Acupuncture Treatment for Knee Osteoarthritis With Sensitive Acupoints and Tender Points

Knee Osteoarthritis Clinical Trial

Official title:

A Multi-center Randomized Controlled Trial of Acupuncture Treatment for Knee Osteoarthritis With Sensitive Acupoints and Tender Points

Clinical Trial Details — Status: Completed

Administrative data

• NCT number: NCT03299439
• Other study ID #: 20178159950025
• Status: Completed
• Phase: N/A
• Start date: October 25, 2017
• Est. completion date: November 20, 2020

Study information

• Verified date: December 2021
• Source: West China Hospital
• Contact: n/a
• Is FDA regulated: No
• Study type: Interventional

Clinical Trial Summary

The investigators plan to investigate the effectiveness of acupuncture at highly sensitive points, compared with lowly/non-sensitive points or no acupuncture (waiting-list), in improving pain, joint function and quality of life, among patients with KOA. The safety of acupuncture will also be assessed during the study period.

Description:

Participants in the high sensitization group receive acupuncture treatment at the five highly sensitive points; Participants in the low/non-sensitization group receive acupuncture treatment at the five low/non-sensitive points and all other treatment settings will be the same as in the high sensitization group. Patients in the waiting-list group will receive standard acupuncture treatment after the study is completed.

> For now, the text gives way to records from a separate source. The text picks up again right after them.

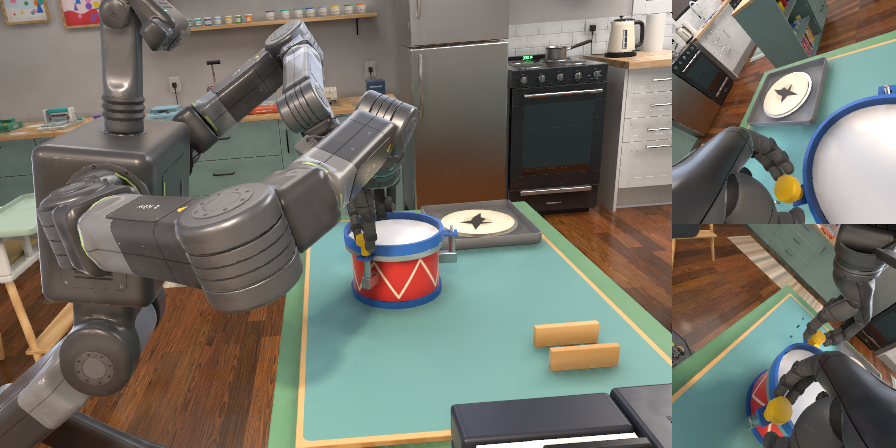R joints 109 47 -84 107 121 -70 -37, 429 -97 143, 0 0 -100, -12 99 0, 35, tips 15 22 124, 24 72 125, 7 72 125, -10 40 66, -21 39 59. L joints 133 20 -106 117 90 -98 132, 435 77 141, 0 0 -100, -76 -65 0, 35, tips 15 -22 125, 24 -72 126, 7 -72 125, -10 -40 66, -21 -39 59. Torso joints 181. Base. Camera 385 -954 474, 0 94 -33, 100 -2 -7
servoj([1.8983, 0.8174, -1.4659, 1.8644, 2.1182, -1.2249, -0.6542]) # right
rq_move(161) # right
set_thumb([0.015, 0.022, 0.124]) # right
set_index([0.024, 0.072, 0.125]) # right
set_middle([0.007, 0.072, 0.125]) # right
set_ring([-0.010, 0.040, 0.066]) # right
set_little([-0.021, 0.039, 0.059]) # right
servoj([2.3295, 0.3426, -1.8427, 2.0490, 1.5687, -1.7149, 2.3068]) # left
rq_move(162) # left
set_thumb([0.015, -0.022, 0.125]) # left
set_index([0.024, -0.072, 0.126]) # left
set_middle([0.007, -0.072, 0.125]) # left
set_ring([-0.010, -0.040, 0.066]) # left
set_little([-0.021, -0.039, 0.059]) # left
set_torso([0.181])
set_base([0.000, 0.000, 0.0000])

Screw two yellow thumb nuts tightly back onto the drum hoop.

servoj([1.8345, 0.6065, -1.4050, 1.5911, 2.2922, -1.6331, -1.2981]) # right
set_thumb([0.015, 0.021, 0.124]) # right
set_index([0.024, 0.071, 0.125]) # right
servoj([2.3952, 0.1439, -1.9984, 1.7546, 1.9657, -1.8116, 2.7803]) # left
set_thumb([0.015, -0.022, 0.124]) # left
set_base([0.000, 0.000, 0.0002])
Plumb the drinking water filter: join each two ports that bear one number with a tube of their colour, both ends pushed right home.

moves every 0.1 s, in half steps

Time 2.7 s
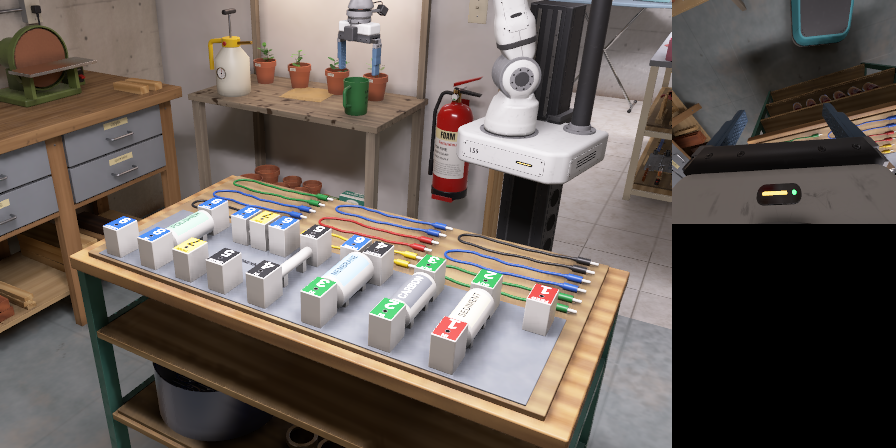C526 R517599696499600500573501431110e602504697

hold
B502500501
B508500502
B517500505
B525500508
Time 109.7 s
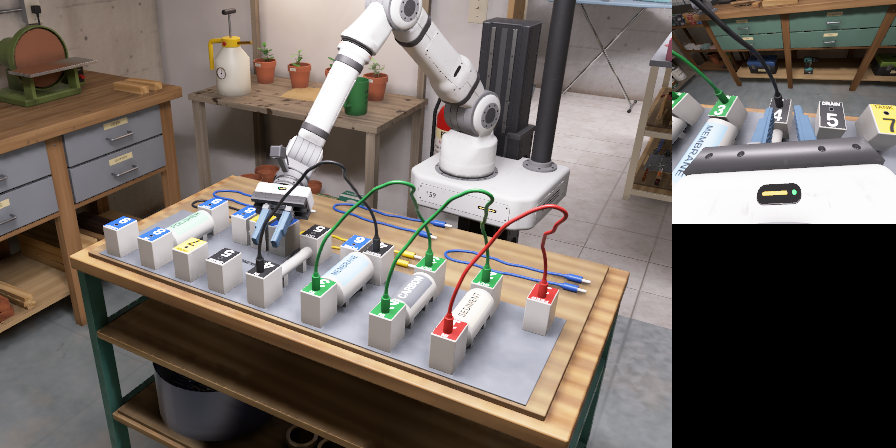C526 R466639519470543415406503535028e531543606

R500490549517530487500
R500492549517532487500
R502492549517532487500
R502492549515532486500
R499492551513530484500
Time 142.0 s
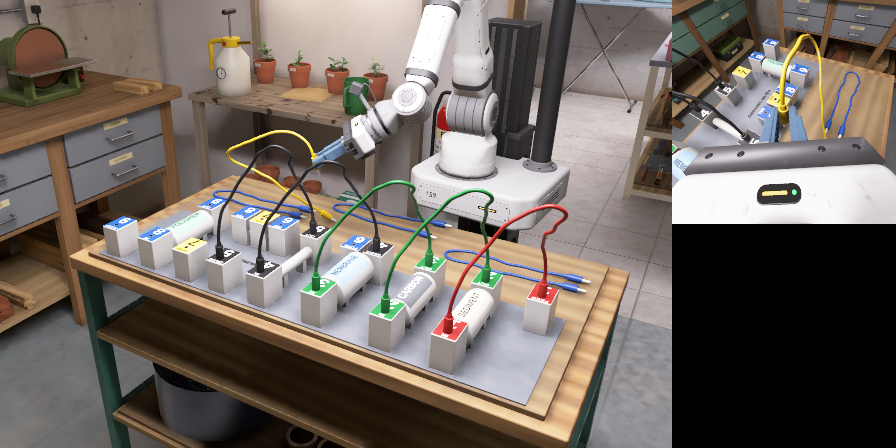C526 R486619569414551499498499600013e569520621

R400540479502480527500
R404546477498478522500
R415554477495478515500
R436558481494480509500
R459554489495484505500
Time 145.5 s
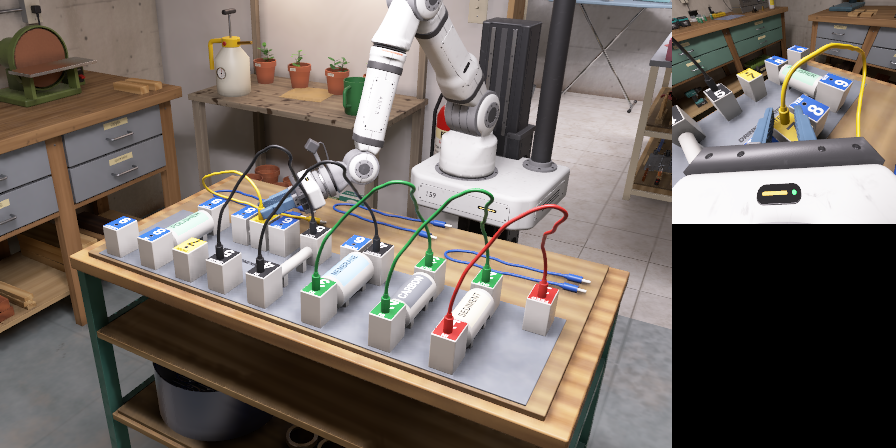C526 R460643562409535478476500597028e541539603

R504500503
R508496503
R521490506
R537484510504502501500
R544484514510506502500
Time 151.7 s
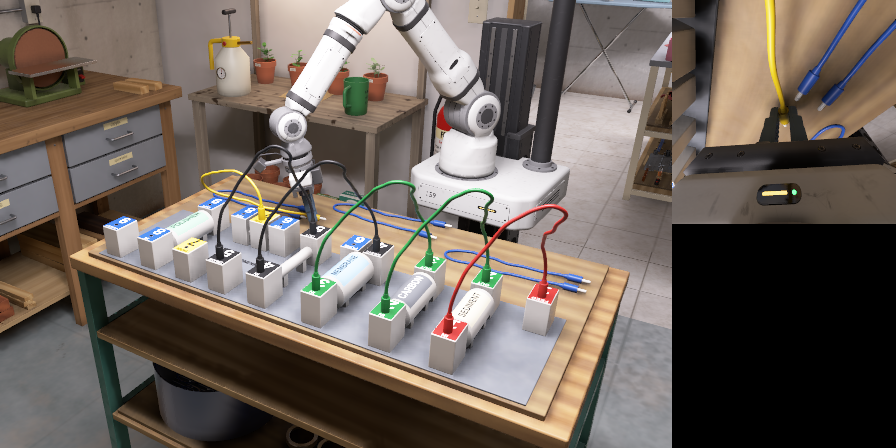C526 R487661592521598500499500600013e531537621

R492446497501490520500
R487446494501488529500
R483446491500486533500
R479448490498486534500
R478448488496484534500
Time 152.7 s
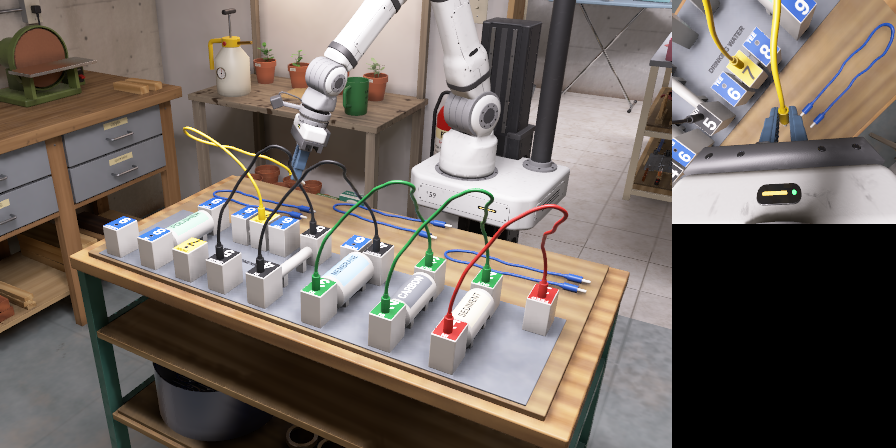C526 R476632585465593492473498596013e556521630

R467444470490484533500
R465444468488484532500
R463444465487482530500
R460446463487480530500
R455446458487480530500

Recruitment information / eligibility

• Status: Completed
• Enrollment: 666
• Est. completion date: November 20, 2020
• Est. primary completion date: November 20, 2020
• Accepts healthy volunteers: No
• Gender: All
• Age group: 40 Years and older

Eligibility

Inclusion Criteria:

• Participants aged 40 years or older and diagnosed with mild or moderate knee osteoarthritis(KOA) are eligible to participate in the study
• The following criteria are used for diagnosis of KOA:
• refractory knee pain for most days in the last month;
• joint space narrowing, sclerosis or cystic change in subchondral bone (as demonstrated in X-ray);
• laboratory examinations of arthritis: clear and viscous synovial fluid (=2 times) and white blood cell count < 2000/mm3;
• morning stiffness continues less than 30 minutes;
• bone sound exists when joints was taking flexion and/or extension. If a patient meets criteria 1 and 2, or criteria 1, 3, 4, and 5, a diagnosis of KOA is confirmed. Exclusion Criteria:

Patients will be excluded if they meet any of the following:

• diagnosed with conditions leading to skeletal disorders, such as tuberculosis, tumors or rheumatism of the knee joint and rheumatoid arthritis;
• present sprain or trauma in the lower limb;
• unable to walk properly due to foot deformity or pain;
• present with mental disorders;
• present with comorbidities including severe cardiovascular disease, liver or kidney impairment, immunodeficiency, diabetes mellitus, blood disorder or skin disease;
• females who are pregnant or lactating;
• using physiotherapy treatments for osteoarthritis knee pain;
• have used intra-articular injection of glucocorticoid or viscosupplementation in the past six months;
• received knee-replacement surgery;
• diagnosed with severe (stage 4, according to Kellgren and Lawrence radiographic classification) or late clinical stage of KOA;
• have a swollen knee or positive result of floating patella test; or'
• are participating or have participated in the other clinical trials.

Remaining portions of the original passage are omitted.